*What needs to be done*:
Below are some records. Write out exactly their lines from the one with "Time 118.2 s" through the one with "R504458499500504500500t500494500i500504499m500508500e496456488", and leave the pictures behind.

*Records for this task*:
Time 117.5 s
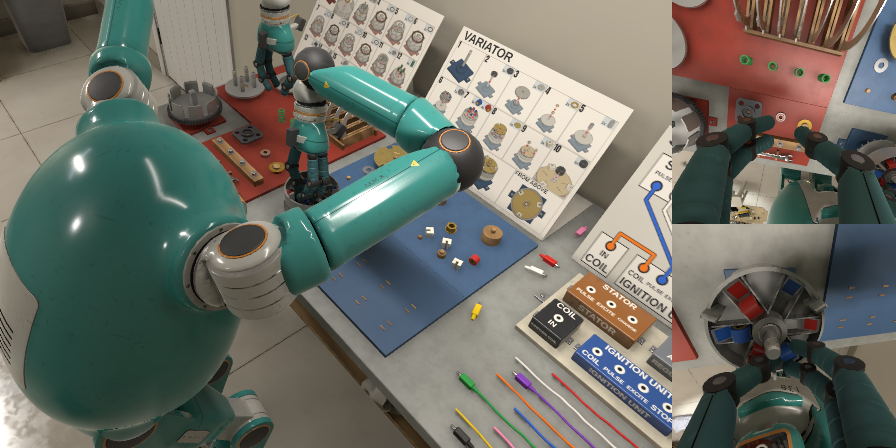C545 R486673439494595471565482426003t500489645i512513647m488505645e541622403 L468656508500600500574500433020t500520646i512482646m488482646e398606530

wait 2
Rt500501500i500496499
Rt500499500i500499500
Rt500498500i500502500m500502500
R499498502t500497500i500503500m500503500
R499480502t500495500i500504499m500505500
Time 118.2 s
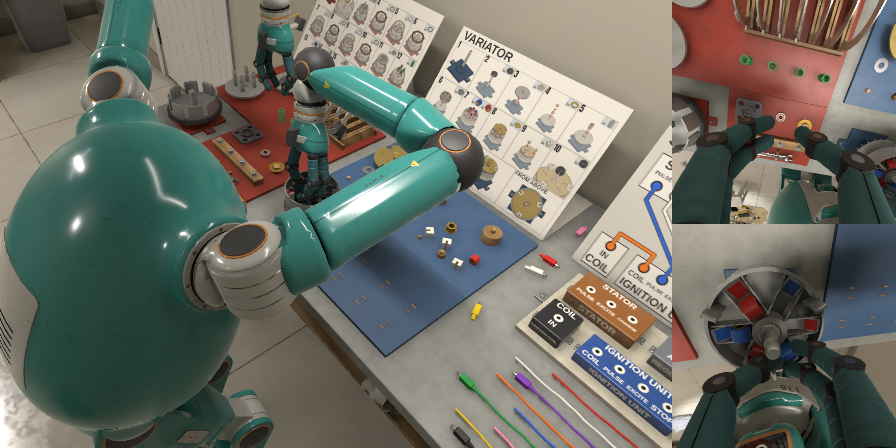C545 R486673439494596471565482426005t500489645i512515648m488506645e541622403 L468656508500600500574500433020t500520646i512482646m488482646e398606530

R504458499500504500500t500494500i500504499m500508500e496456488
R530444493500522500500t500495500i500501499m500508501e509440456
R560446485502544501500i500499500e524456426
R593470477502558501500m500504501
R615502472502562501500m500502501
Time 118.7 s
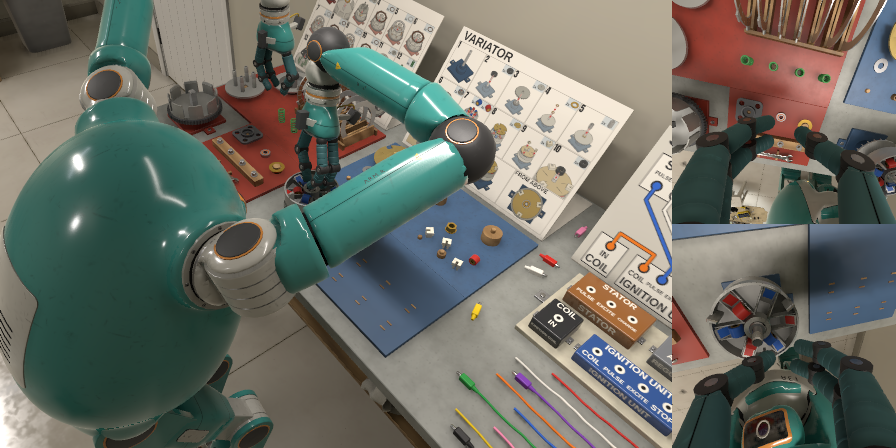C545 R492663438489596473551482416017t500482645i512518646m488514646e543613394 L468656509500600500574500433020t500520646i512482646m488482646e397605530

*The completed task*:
Time 118.2 s
C545 R486673439494596471565482426005t500489645i512515648m488506645e541622403 L468656508500600500574500433020t500520646i512482646m488482646e398606530

R504458499500504500500t500494500i500504499m500508500e496456488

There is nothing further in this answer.